When ‘speech’ is not ‘a voice’

(L-R): Shelley Lund, Patricia Mayes, Yi Hu, and Heather Warren-Crow have received a 21st Century Studies grant to study the use of synthesized speech. (Photos by Troye Fox)

Synthesized speech technology has given a voice to many who can’t speak.

But that gift may not offer them a “voice” of their own.

Four University of Wisconsin-Milwaukee researchers will be exploring the issues and challenges faced by those using synthesized speech. The researchers bring different perspectives to the project, which is funded by a $200,000 Center for 21st Century Studies Interdisciplinary Challenge Award.

Video by Mary Baylor


In this video, see and hear how voice synthesizers work.
View full size on YouTube

Shelley Lund is an associate professor of communication sciences and disorders; Patricia Mayes is an associate professor of English with training in linguistics; Heather Warren-Crow is an assistant professor of art theory and practice in the Peck School of the Arts; and Yi Hu is an assistant professor of electrical engineering and computer science.

Augmentative and Alternative Communication (AAC) technologies, developed in the 1970s and early 1980s, allow an individual to type what they want to say into a voice synthesizer, press a button and turn their typed words into spoken words.

When the technology was first developed for use in communication disorders, says Lund, special devices were needed. The technology expanded with the development of voices for ATMs and computerized voicemail that could be adapted for those with communication disorders. Today, synthesized voices can be downloaded to iPads, smart phones and other mobile devices.

When the ATM voice is yours

While the technology has improved from early models that sounded like a robot speaking to more natural-sounding voices, says Lund, the AAC technologies have limits. For example, there are only a few “voices” to choose from.

One model of a voice synthesizer.

It’s not unusual, says Lund, for a group of women with communication disorders to get together and find they’re all using the “Betty” voice, listening to others who sound exactly like them. Or, adds Warren-Crow, “What happens when you hear the ATM, and it’s the same voice you’re using?”

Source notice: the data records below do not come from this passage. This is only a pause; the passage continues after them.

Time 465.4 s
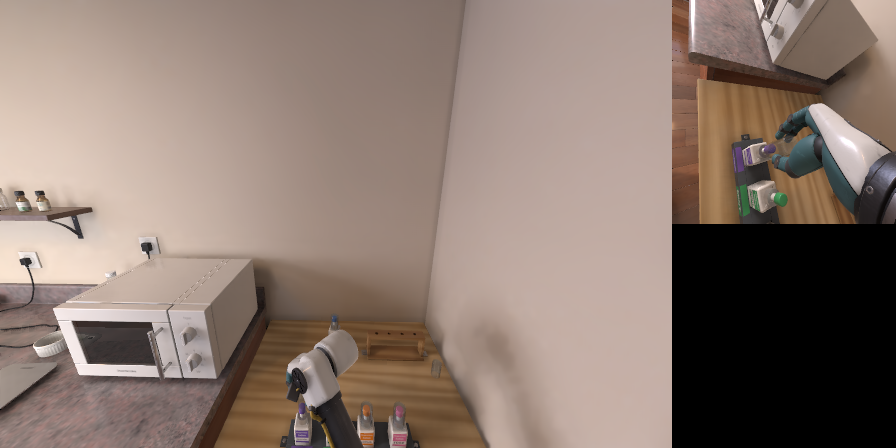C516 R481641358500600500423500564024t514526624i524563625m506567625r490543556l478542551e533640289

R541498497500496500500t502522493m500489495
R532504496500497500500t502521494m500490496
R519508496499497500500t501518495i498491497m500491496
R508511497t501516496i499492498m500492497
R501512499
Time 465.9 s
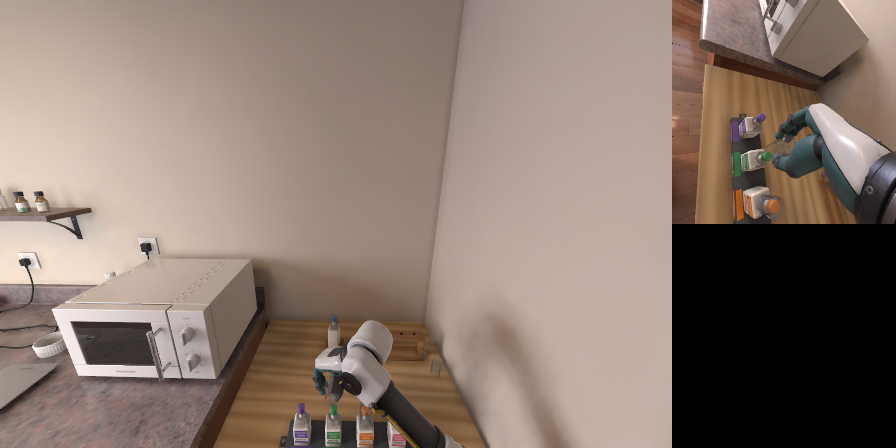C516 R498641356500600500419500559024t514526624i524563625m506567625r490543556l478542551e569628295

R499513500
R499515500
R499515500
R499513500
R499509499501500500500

“Past research has been focused on intelligibility of the voices, and, given the quality of the voices we had access to in the past, it was important to make them easier to understand,” says Lund. “Now that the overall quality of the voices has improved, we can turn our attention to other issues.

“Emotion is arguably the most challenging aspect of the voice to convey through synthesis,” says Warren-Crow. So while some programs have added laughter, it’s still hard to convey sarcasm and other affective aspects, she adds. Slang, dialects and proper names can also be a challenge for voice synthesizers.

“We want to look at the issues people using AAC technologies face – how the use of specific available voices affects their identity and their dialog with others,” adds Mayes.

Our voices, our selves?

In their project, the researchers will be interviewing people who use various types of synthesizers to get views on how the voice they choose impacts their perception of themselves, and look at what vocal options they might like to see. They will also be recording actual interactions between speakers, and looking at the different ways they adapt to their synthesized voices.

Yi Hu and Shelly Lund discuss the workings of a voice synthesizer.

For example, one of the areas Mayes researches is how people express various socially relevant meanings that are conveyed through regular patterns in utterances and gestures, often at an unconscious level. “What we don’t know is how users of synthesized voices are able to express these more subtle meanings,” she says.

Voice technology engineers have already begun to create voices that reflect various cultures and nationalities. For example, a voice called “Heather” speaks with a Scottish accent. The UWM researchers want to look at how important these distinct voices are to those using them, and how voices with different dialects and accents can be created while avoiding stereotyping.

Researchers will refine and perhaps expand the scope of a tablet application they are developing under Hu’s leadership. “We want to see if we can convert what we learn into practical applications for devices like smart phones” he says. With the iPhone already having “Siri – a speechified voice,” in general use, developing different smart phone voices for those who need them is possible, he adds.

“Can synthesized voices convey what people feel are their identities?” asks Warren-Crow. “We don’t know.” To get feedback on their project, and beta-test the application, she will create a piece of “sound art” for the community, performed by people with and without communication disabilities.

This project is a good fit for transdisciplinary work, according to the researchers. Mayes and Warren-Crow accompanied Lund to an AAC conference in late July so they could learn more about the field and make contacts with people who could contribute to the project.

“Our methodologies and approaches are different,” says Warren-Crow of the research team. However, the combination of social sciences, humanities, arts and engineering is well-suited to the project’s goal of exploring what having a voice means, and studying the more flexible and aesthetically pleasing options developed for those using synthetic voice technology, she adds.

“The approach we’re taking with this grant is to start from the perspective of the humanities, using scientific and artistic methodologies,” says Mayes. “We’re bringing a humanities approach to devices created by engineers and designers.”